Posted on 06/17/2023 3:52:18 AM PDT by FarCenter

TOKYO -- Office demand has fallen around the world as more people work from home and businesses accelerate job cuts to cope with slow growth. At the end of March, vacancy rates hit the highest levels since the global financial crisis of 2008 in 10 of 17 major cities.

It is not just office space that has seen weak demand but hotels and other commercial facilities are also facing declines in operating rates. This raises concern about the likelihood of financial instability caused by soured real estate loans.

...

The vacancy rate in the San Francisco area neared 20% at the end of March, according to CBRE, a commercial real estate service provider.
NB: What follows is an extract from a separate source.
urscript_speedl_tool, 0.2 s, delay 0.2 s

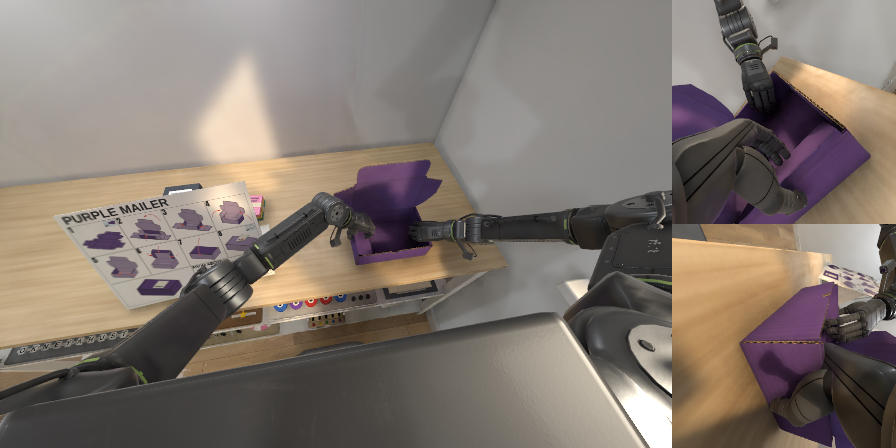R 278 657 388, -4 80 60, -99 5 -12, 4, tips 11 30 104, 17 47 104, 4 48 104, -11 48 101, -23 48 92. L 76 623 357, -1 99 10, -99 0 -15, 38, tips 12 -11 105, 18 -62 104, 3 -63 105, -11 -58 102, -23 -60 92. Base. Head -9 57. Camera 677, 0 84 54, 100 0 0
The market has been buoyed by IT companies, such as Salesforce and Twitter (now X Corp), but demand has been on the decline since autumn 2022 as many IT companies slashed workforce amid slow growth.

The office market is in the doldrums outside the U.S. as well. The ratio of vacancies to available rental space in Hong Kong has risen above 15% to a record high, as mainland Chinese companies cut back on office space and U.S. and European businesses moved to Singapore and other places. The vacancy rate in Tokyo is lower than elsewhere but is nearing 5%, a level seen as the threshold between expansion and contraction.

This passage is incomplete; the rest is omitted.